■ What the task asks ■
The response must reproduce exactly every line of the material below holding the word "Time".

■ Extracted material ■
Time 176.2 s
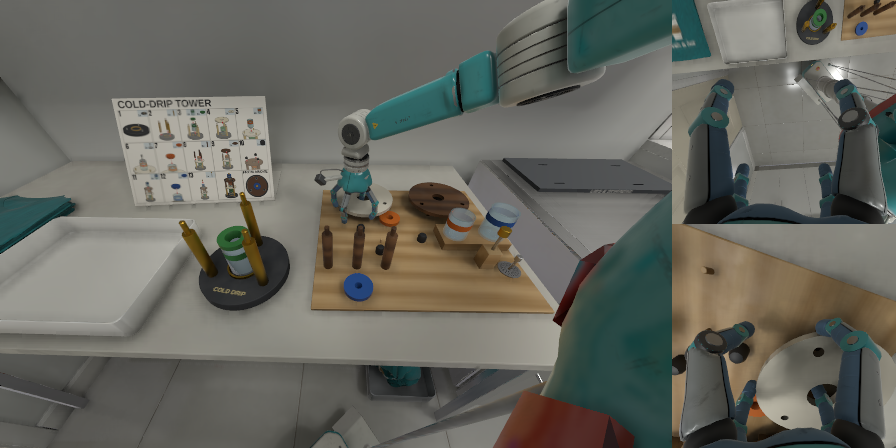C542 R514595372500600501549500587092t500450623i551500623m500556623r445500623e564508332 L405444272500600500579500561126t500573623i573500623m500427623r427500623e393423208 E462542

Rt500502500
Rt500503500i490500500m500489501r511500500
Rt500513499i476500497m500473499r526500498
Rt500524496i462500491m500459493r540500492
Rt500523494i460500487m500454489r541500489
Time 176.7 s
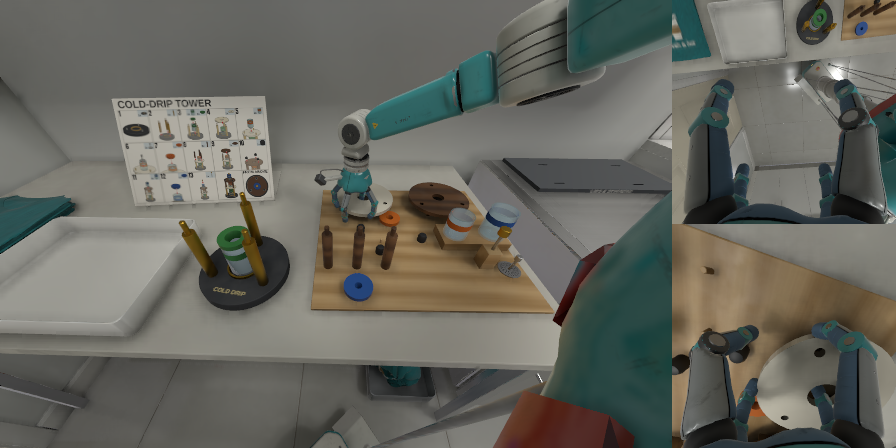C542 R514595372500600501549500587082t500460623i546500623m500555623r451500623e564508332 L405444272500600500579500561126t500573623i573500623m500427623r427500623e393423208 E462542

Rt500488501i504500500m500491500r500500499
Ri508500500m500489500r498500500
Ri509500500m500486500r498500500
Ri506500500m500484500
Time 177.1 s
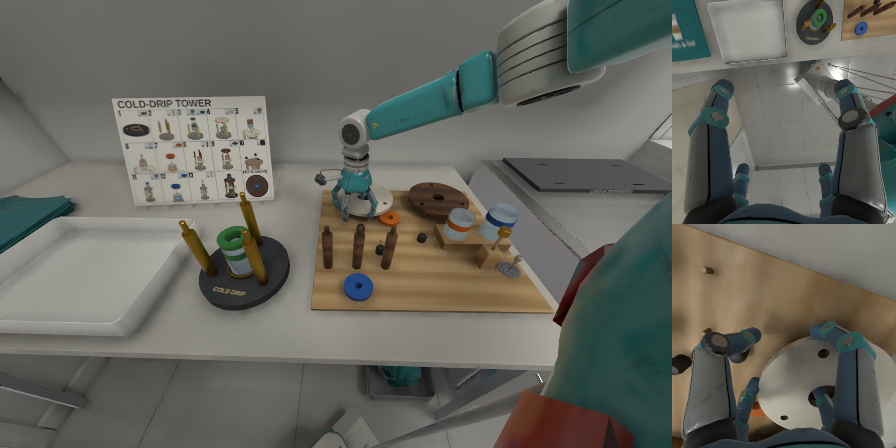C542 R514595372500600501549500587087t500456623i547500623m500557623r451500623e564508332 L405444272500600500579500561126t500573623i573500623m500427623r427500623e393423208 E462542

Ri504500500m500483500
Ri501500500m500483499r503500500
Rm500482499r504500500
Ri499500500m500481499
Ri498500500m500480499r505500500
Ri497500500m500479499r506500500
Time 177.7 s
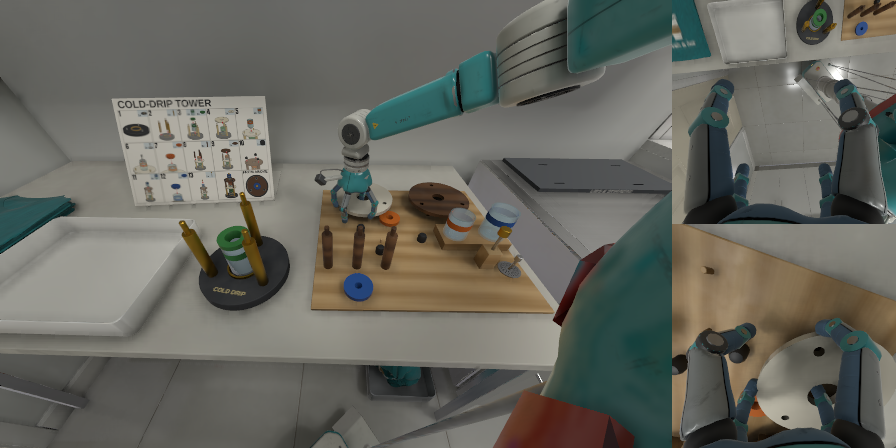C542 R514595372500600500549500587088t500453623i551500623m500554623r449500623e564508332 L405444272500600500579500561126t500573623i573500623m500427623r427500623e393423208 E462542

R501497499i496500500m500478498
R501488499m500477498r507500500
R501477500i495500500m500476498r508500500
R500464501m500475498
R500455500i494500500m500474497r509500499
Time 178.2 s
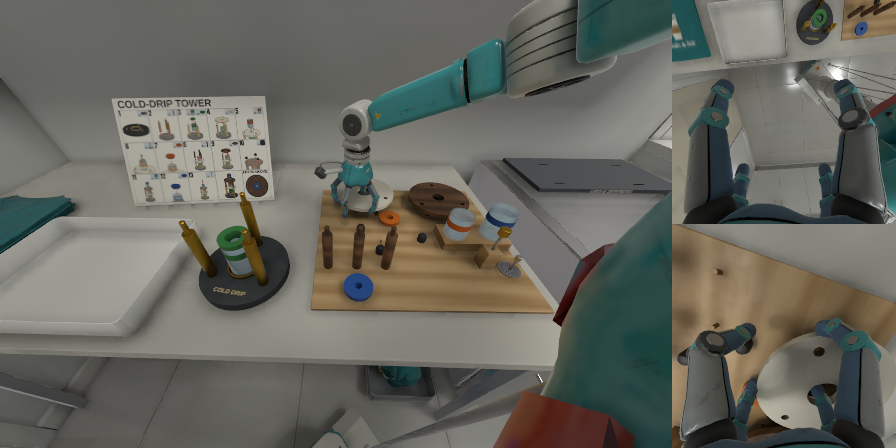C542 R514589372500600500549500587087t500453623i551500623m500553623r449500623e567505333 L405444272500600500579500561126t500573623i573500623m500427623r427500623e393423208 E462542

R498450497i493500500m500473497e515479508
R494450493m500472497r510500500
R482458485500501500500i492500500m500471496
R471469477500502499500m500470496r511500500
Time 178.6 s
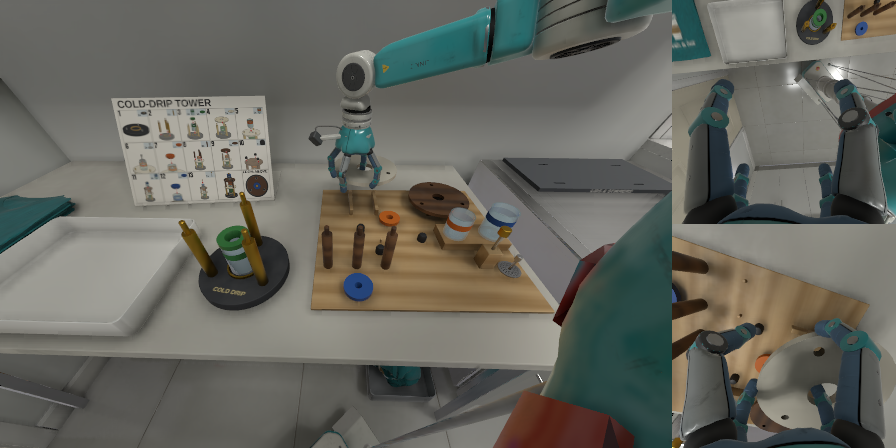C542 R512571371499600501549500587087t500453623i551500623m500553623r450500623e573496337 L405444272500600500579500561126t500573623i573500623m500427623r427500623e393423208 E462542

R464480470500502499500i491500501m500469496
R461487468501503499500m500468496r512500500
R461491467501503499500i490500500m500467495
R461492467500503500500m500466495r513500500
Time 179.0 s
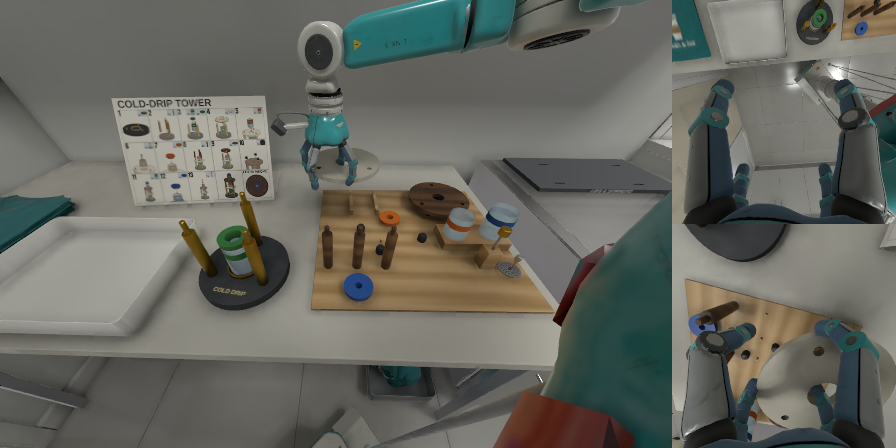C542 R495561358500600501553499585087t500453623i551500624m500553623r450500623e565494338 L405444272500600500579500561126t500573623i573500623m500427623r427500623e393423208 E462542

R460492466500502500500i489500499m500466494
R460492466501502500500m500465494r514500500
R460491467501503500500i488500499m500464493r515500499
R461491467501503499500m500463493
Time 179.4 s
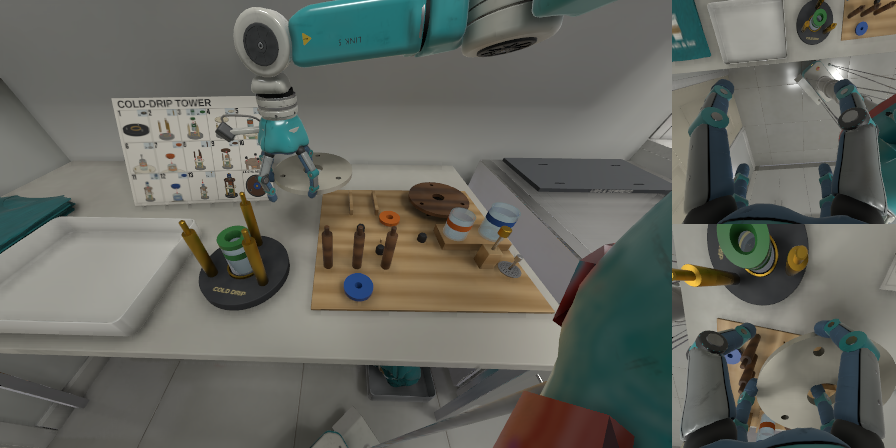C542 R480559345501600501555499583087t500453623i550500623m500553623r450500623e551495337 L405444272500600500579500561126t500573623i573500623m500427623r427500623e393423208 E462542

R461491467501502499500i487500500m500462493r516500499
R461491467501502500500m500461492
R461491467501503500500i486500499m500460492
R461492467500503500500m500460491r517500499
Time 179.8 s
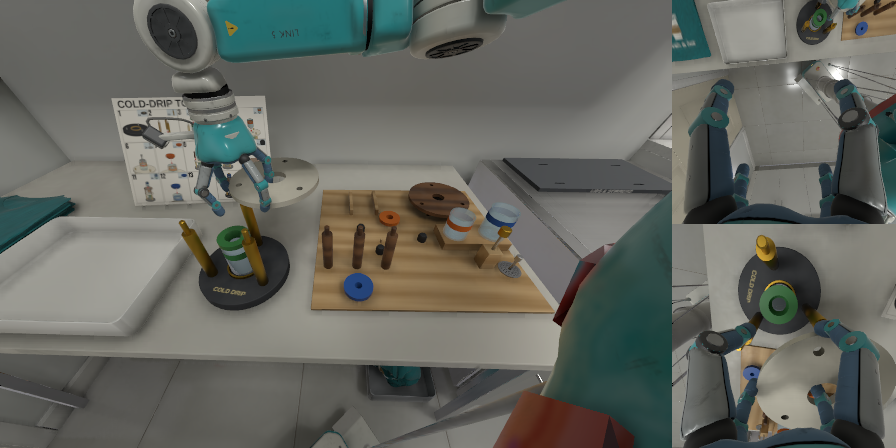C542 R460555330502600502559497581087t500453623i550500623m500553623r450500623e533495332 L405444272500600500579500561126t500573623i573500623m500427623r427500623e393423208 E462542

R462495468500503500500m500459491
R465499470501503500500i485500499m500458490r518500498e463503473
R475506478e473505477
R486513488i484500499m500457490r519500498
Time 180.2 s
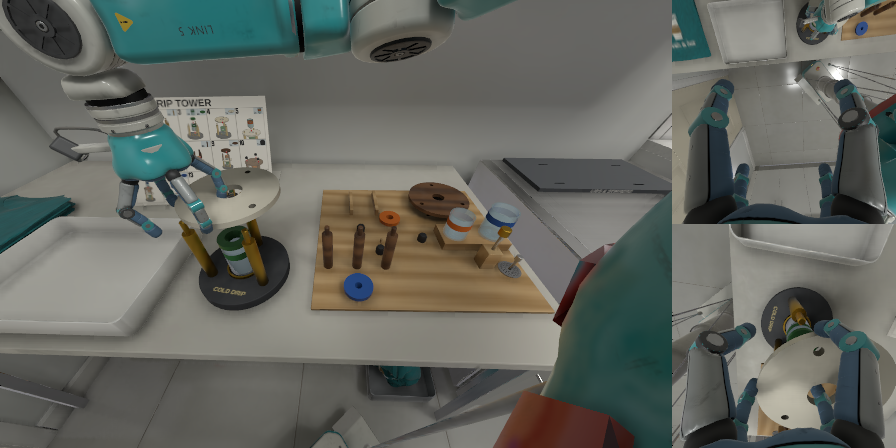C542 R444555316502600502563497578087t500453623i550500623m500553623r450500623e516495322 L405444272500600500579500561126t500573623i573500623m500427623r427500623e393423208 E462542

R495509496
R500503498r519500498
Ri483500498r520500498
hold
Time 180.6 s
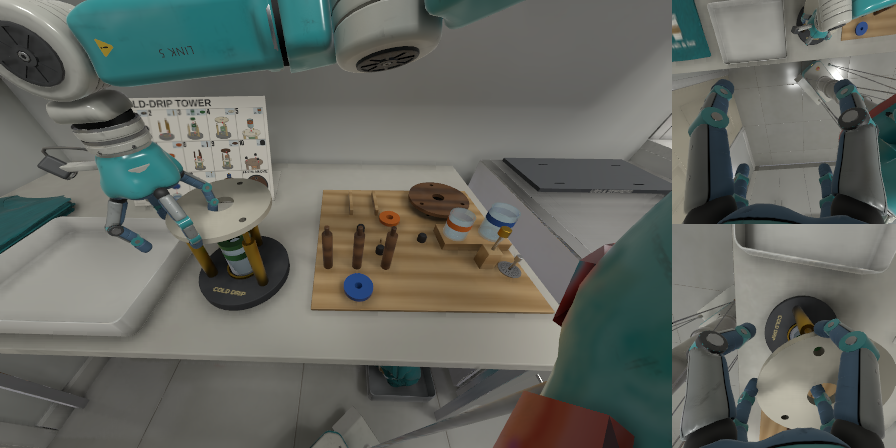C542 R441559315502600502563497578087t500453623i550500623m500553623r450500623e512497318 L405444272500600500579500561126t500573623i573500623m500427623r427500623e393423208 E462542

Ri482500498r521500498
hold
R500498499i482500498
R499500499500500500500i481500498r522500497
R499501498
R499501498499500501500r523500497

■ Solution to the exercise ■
Time 176.2 s
Time 176.7 s
Time 177.1 s
Time 177.7 s
Time 178.2 s
Time 178.6 s
Time 179.0 s
Time 179.4 s
Time 179.8 s
Time 180.2 s
Time 180.6 s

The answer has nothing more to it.